A bottleneck is basically just a new feature that matters several orders of magnitude more than most others. So most features are approximately irrelevant if the bottleneck isn’t improved.
Put another way: improving the bottleneck translates fairly directly to more goal success, while improving non-bottlenecks translates poorly, e.g. only at 1/1000th effectiveness, or sometimes 0. (It’s possible, but I think uncommon, to have many factors that contribute similarly effectively to goal success. Designing stuff that way doesn’t work well. It’s the same issue as balanced production lines being bad, which Eli Goldratt explains in The Goal: A Process of Ongoing Improvement.
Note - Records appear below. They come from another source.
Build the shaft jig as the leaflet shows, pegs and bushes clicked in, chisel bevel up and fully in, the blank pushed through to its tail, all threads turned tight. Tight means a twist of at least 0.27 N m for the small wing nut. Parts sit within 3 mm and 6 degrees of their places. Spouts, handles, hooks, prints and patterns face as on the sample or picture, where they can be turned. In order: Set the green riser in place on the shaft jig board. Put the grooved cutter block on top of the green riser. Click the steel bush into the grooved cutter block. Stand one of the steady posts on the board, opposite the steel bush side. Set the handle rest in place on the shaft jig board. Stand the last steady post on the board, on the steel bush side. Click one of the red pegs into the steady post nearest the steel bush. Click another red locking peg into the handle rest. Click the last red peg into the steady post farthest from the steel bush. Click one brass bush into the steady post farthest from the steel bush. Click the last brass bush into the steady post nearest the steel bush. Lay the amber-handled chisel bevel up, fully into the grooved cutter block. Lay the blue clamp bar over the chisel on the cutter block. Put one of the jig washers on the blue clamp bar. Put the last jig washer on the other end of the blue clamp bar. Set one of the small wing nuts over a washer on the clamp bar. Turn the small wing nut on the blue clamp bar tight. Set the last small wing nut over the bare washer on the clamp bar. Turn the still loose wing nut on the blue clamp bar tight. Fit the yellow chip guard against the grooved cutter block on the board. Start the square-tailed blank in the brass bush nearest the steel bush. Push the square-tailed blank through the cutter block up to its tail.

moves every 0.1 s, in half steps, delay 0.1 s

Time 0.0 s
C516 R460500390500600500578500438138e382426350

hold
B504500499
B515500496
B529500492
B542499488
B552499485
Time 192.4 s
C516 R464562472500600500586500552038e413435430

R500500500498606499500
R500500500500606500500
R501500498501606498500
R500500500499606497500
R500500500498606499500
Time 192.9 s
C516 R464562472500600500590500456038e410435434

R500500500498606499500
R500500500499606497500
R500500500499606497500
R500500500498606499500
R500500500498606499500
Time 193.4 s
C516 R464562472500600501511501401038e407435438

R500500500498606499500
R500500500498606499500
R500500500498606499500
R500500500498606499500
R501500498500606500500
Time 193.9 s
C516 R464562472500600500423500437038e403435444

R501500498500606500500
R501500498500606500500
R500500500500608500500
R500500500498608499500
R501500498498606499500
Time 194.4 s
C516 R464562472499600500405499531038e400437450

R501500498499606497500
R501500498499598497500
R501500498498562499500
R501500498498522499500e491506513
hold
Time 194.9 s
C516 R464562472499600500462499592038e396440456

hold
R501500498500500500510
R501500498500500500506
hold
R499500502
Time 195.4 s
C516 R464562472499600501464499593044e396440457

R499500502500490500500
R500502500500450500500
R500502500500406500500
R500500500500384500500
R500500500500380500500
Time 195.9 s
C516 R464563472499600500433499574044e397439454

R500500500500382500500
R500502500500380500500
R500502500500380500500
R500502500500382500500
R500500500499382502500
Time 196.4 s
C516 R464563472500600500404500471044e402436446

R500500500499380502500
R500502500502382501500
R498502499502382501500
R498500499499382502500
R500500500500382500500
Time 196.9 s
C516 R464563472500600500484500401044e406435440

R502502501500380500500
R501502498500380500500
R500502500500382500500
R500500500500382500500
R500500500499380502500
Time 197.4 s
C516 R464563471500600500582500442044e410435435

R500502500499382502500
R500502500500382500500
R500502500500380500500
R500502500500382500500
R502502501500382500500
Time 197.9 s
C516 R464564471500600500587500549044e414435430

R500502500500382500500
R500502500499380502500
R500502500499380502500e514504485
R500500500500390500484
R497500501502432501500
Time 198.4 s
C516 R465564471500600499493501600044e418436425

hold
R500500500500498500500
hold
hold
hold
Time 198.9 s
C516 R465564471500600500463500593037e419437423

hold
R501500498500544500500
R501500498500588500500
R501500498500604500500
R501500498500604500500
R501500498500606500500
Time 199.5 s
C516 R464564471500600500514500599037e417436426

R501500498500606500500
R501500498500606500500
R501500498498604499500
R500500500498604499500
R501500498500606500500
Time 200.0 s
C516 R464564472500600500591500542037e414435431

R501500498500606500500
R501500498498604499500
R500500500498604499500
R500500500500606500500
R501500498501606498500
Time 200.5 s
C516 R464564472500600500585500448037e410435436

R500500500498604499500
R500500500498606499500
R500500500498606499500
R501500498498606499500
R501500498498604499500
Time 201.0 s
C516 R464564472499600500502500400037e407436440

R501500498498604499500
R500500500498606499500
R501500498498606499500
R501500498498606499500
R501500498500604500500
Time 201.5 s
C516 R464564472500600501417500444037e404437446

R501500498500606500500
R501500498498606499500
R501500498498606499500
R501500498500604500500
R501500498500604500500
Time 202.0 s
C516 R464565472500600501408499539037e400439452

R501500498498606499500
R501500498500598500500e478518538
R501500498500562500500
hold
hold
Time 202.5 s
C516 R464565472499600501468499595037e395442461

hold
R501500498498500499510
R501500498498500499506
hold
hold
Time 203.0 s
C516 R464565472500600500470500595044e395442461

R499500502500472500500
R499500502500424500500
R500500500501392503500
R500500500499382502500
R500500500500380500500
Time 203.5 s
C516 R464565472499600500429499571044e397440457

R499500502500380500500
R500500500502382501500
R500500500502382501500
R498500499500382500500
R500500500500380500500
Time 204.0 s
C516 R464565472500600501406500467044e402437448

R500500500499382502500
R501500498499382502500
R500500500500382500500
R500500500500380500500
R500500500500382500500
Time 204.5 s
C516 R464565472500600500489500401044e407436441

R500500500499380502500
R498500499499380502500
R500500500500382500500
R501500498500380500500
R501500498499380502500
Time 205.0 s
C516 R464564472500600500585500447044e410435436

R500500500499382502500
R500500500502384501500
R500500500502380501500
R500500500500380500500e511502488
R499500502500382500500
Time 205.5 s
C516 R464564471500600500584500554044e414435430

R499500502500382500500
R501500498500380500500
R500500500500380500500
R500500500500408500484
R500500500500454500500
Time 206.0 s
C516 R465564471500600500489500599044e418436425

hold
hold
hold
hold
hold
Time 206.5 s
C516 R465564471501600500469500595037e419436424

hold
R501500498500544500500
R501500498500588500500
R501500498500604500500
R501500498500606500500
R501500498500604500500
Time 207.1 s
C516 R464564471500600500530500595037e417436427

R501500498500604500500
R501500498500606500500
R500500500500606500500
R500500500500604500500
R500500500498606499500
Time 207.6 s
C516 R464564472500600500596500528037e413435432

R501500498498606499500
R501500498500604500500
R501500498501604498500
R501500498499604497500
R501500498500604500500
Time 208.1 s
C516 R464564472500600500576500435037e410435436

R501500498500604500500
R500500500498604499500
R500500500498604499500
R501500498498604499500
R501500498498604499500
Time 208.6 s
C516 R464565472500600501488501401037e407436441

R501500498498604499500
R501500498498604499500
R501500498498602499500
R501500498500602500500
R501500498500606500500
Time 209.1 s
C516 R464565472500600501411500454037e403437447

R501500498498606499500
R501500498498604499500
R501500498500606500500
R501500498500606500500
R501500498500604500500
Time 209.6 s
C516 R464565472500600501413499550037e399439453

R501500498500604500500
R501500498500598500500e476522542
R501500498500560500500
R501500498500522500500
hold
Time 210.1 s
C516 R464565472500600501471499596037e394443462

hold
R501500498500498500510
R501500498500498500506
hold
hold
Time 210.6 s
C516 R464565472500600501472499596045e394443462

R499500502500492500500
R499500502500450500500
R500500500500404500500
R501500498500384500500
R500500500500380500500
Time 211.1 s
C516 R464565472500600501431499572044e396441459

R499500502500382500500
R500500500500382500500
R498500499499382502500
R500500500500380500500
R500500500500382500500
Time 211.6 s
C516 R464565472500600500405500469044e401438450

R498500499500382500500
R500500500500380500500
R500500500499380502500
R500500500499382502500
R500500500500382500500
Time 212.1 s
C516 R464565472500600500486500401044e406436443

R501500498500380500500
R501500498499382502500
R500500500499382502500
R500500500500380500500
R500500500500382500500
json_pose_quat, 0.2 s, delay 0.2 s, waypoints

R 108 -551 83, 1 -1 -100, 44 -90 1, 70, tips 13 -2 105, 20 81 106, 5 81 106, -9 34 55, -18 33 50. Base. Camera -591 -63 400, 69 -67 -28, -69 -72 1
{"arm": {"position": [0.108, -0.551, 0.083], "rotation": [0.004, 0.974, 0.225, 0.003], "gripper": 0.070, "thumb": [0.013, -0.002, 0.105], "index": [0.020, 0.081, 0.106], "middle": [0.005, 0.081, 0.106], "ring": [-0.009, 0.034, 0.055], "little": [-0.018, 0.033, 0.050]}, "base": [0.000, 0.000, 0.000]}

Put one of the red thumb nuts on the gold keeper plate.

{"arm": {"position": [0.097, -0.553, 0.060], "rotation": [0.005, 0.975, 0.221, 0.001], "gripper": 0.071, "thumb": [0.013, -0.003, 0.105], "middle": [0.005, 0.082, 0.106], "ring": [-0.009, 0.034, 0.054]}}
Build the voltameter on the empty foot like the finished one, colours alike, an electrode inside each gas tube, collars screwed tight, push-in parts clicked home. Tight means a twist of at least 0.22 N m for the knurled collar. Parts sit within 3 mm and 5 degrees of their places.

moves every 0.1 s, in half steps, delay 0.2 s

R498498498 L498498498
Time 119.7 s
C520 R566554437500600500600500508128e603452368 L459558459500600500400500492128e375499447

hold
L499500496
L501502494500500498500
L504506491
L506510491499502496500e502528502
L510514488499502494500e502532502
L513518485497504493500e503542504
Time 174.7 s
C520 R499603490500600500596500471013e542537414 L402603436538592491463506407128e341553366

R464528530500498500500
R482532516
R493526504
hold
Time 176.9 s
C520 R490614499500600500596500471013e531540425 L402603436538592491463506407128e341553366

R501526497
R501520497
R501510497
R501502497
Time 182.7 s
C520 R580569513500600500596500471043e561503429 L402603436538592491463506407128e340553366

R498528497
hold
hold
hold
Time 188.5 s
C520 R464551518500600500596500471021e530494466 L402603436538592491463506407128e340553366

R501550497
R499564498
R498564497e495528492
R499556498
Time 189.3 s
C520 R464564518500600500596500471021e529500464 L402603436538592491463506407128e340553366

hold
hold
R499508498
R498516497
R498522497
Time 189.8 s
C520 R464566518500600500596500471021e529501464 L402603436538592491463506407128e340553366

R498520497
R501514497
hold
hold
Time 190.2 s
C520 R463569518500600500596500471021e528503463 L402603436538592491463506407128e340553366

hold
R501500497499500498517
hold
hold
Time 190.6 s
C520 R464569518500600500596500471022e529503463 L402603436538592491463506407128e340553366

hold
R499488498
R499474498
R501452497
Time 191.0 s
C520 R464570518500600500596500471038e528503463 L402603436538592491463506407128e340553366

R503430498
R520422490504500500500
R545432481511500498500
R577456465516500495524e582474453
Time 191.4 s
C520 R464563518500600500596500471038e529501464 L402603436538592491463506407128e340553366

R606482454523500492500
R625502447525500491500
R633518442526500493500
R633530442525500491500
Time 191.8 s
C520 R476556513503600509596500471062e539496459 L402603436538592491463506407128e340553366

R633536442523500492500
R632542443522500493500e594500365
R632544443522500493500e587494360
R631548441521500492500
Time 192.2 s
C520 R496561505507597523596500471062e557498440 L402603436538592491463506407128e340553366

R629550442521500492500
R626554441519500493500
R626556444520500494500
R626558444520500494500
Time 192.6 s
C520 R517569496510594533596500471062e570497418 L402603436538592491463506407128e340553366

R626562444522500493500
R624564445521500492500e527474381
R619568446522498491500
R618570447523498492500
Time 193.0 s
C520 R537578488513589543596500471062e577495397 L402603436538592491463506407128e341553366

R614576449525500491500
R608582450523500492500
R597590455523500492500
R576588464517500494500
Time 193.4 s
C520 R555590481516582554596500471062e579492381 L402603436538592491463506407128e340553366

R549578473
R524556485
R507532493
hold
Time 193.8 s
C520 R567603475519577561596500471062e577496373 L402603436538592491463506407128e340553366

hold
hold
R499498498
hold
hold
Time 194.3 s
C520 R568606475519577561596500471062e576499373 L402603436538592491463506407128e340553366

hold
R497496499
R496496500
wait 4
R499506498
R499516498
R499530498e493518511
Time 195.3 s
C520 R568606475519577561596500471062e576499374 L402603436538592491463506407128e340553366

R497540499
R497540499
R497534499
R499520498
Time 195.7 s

It’s also similar to the Pareto Principle which says 80% of effects come from 20% of the causes – meaning most factors aren’t very important.)
What about the software not crashing, not corrupting saved data, and not phoning home with location tracking data? People want those things but I could have them and easily still make zero profit.
A good, typical model for viewing goal pursuit is:
- There are many factors that would help, and just one or a few of them are the most important to focus on. This is because most factors have a significantly smaller impact. This is focusing on the key positives.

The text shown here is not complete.